A group of alleged sex-buyers in a high profile brothel bust remain anonymous, and they want to keep it that way.
The alleged clientele of an elite sex network the feds say operated out of the suburbs of both Boston and Washington D.C. have been working behind the scenes to keep their names out of the public’s eye.
In November, the office of the U.S. Attorney for the District of Massachusetts announced criminal charges against three people they say operated a sex trafficking ring out of Cambridge, Watertown and D.C. suburbs in eastern Virginia by renting out premium apartments and advertising sex for pay online.
But it was the description by federal authorities of the alleged Johns, that raised many an eyebrow.
Among the clients, the feds said, were “elected officials, high tech and pharmaceutical executives, doctors, military officers, government contractors that possess security clearances, professors, attorneys” and others. As an assistant state attorney general described it in a later court document, the matter “received considerable coverage in both national and local media.”
When the feds announced that a Homeland Security investigator attached to the Cambridge Police Department filed applications for criminal charges against 28 of the alleged Johns, the media issued a flurry of requests for access to those applications and to the show-cause hearings before a Cambridge District Court clerk magistrate.
While the clerk magistrate had ruled the hearings could be public — which is unusual in itself, according to multiple court briefs — access to the criminal complaint applications was a more contentious issue.
The scheduled late-January hearings were superseded as the issue of access raised to the level of the Massachusetts Supreme Judicial Court. It all came to a head on Jan. 17, when JSC Justice Frank M. Gaziano halted the proceedings as an avalanche of legal filings raised major issues.
It’s been more than a month and there remains no clarity on when the alleged johns will be seen in court.
Attorneys representing the media outlets The Boston Globe, WBUR and NBC Boston filed a petition for access to the applications for criminal complaints against the accused men.
“Unlike her ruling about the show-cause hearings, the Clerk-Magistrate did not consider whether a legitimate interest of the public outweighed the right of privacy of the accused in the applications,” the Jan. 12 emergency petition for the documents argued.
Since the “incident has already attracted public attention prior to a show cause hearing, the interest in shielding the participants from publicity is necessarily diminished, while the public’s legitimate interest in access is correspondingly stronger,” the petitioners further argued.
The petitioners furthered their argument by citing 2019 state caselaw that found “the interests of transparency, accountability, and public confidence are at their apex if the conduct at issue occurred in the performance of the official’s professional duties or materially bears on the official’s ability to perform those duties honestly or capably.”
The petition was met with strident opposition five days later with responses from the Association of Magistrates and Assistant Clerks of the Trial Court of the Commonwealth of Massachusetts as well as the state Attorney General’s office, which both argued that the applications should not be made public.
The media petitioners “have not met their burden” for successfully arguing why the applications should be made public before the hearings take place,” Assistant Attorney General Thomas Bocian argued in a filing that much resembled the one from the Association.
The association’s response argued that while the clerk magistrate determined the show cause hearings themselves will be conducted in public, that doesn’t necessarily mean that the applications for criminal complaint “will necessarily become public at the time of the hearing.”
That’s because, the association’s attorney argues, “misnomer or misidentification of the accused is a not uncommon occurrence at such hearings.”
The “incendiary, personal identifying or irrelevant information” that may be found in such applications may, basically, drag a person through the mud even if the clerk magistrate finds there is no probable cause for proceedings against the defendant to continue, the brief states.
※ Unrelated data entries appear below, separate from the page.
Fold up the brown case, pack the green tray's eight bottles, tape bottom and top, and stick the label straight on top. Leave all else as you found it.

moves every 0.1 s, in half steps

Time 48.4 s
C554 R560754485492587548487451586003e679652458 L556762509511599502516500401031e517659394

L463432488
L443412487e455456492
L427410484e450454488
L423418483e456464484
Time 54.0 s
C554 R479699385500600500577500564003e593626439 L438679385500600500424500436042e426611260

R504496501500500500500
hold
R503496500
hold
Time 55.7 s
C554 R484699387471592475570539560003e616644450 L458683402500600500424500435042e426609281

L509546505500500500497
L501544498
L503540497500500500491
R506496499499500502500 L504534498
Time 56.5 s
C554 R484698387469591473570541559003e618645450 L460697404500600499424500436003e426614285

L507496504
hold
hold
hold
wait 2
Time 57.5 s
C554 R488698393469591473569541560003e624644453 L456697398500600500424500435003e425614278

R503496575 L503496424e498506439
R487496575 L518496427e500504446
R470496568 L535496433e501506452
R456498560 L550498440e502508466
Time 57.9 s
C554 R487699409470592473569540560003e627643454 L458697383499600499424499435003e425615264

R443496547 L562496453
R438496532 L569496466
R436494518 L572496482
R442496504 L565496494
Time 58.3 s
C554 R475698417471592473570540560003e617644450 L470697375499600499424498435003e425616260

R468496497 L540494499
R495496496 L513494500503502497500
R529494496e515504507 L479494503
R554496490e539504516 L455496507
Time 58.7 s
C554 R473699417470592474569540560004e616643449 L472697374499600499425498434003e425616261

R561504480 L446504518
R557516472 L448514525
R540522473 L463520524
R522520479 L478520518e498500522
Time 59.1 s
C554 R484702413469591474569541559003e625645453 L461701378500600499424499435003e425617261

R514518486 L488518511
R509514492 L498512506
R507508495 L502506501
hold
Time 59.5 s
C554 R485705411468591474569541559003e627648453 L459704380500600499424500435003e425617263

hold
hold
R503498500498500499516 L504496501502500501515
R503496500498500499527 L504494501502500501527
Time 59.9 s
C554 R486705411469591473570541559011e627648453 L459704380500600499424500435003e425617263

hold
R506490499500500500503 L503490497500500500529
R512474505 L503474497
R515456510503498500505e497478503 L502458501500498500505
Should the magistrate find probable cause, the record would then become public.
In the argument’s defense, the brief cites prior SJC decisions that denied that a show cause hearing itself is necessarily public, let alone applications for such. One such case had concluded, as quoted in the brief, that show cause hearings were “most closely analogous to grand jury proceedings,” which are not public.
The AG’s response contends that “granting access to the complaint applications before the show-cause hearings take place would essentially allow unfettered review, use, and potentially publication of the complainant’s allegations before the accused has had the opportunity to respond and before the Clerk-Magistrate has made a probable-cause determination.”
And then came the aptly named John Does themselves.
The first 13 of a total 17 to file opposition to release jointly argued that not only should the applications remain private but that the magistrate erred in allowing the hearings to be public at all.
“This error should not be compounded by opening the door to public dissemination of police reports and other documents,” their motion to intervene states.
They further argue that the John Does “are not ‘powerful and elite’ as the petitioners describe … They are private citizens who face adverse and embarrassing collateral consequences if their name and image are published before they have the opportunity to face this case at a clerk’s hearing or in a court of law.”
A footnote gives some insight into three of them: “One John Doe is an attorney who does not work for the government, one is a doctor working at a public hospital, one is a scientist without ties to the government(.) None would be described as ‘powerful or elite’.”